Людмила лежала с открытыми глазами, глядя в светлый проем окна, за которым горел фонарь, не в силах побороть нервное возбуждение, не в силах снова уснуть, несмотря на снотворное. Накатывали воспоминания, как части мозаики, крутились в голове какие-то осколки, прежде чем, в конце концов, все эти отдельные кусочки не сложились в целостную картину. Этот негодяй убил ее. Может быть, не в прямом смысле, но это сделал именно он. Если бы он не преследовал ее, Вероника не поехала бы неизвестно куда. Ну, конечно же, она убегала от него! Он начало и причина всех бед ее дочери. И ходит, как ни в чем не бывало по улицам, когда Вероники уже, возможно, нет в живых.
В шесть часов поднялась, присела на банкетку, подняла голову. Из зеркала из-под опухших век на нее смотрели слезящиеся глаза растрепанной старухи. Она закрыла лицо руками. Потом бросилась в ванную — скорее стать под струю теплой воды и смыть, смыть с себя это привидение. Сколько усилий она прилагала, чтобы выглядеть свежо и молодо, справедливо считая, что она сама лучшая реклама своей работы. За это ее и любили клиенты, потому ей и доверяли. Если она так выглядит в свои годы, значит, поможет и им. А доверие со стороны клиента, вера в твои силы — это уже половина работы. И, вот, переживания нескольких дней и ночей перечеркнула все ее усилия.

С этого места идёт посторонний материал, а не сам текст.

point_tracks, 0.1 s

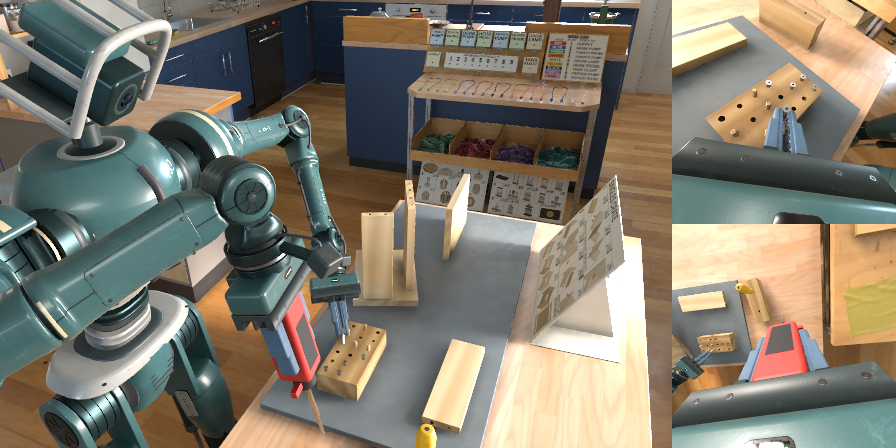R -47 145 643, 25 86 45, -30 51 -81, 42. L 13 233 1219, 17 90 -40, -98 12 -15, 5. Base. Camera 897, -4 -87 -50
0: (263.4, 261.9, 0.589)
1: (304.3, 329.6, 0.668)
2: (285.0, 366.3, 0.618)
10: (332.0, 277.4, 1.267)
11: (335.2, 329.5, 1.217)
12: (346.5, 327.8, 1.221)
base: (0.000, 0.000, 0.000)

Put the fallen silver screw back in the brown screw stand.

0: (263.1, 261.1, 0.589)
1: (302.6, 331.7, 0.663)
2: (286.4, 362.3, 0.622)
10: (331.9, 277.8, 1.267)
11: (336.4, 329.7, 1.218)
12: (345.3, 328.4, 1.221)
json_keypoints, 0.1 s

Впрочем, это была минутная слабость. Она взяла себя в руки. Заставила себя одеться, кое-как причесалась, стараясь не смотреть на свое отражение. Нельзя, нельзя распускаться. Жизнь никогда не была к ней слишком добра. Однако же она не опустилась на дно, выплыла, выстояла.
«Не реви. Как сказал один мудрец, все проходит, и это тоже пройдет, — утешала ее врачиха, когда Людмила, явившись на прием в женскую консультацию, узнала, что беременна. — Что делать, что делать… Рожай, пока молодая. Ну и что, что отца не будет? По нашим временам, так это почти норма. Лучше уж его не иметь, чем иметь какого-нибудь пьяницу… Не пьяница? Ну, так значит, негодяй, если бросил тебя беременную. А негодяя лучше и дитю не знать. Поверь мне, ребенок это большая женская радость». Куда было деваться? С четырехмесячным сроком кто бы стал делать ей аборт? Это сейчас у нее полно знакомств. А тогда она была одна-одинешенька в чужом городе, ни друзей, ни связей, ни знакомых.
До сих пор помнит Людмила лицо матери, когда без предупреждения, задолго до окончания учебного года она внесла в маленькую кухню свой чемодан. Взглянув на расстегнутое пальто, та сразу же поняла, в чем дело. Выучилась уже, значит, сказала. Ну, что ж, будешь здесь доучиваться. Только в деревне один университет — ферма. Матери было тяжело. Меньше всего она ждала, что ее спокойная разумная дочь вернется домой с таким «подарком». Людмила всегда училась хорошо, хлопот не доставляла. До этих самых пор. И вот — на тебе, попалась на удочку какого-то городского прохвоста.
До декретного отпуска она проработала три месяца уборщицей в конторе, чтобы хоть какие-то декретные получить. Из уважения к матери взяли. Да и куда ее с пузом, да еще в зиму? А в мае она родила девочку. Хотела назвать Верой, в честь бабушки, но та воспротивилась. Из суеверия. Боялась, что внучка вместе с именем и ее трудную судьбу в наследство получит. Вероникой запиши, неожиданно застенчиво попросила, красивое имя.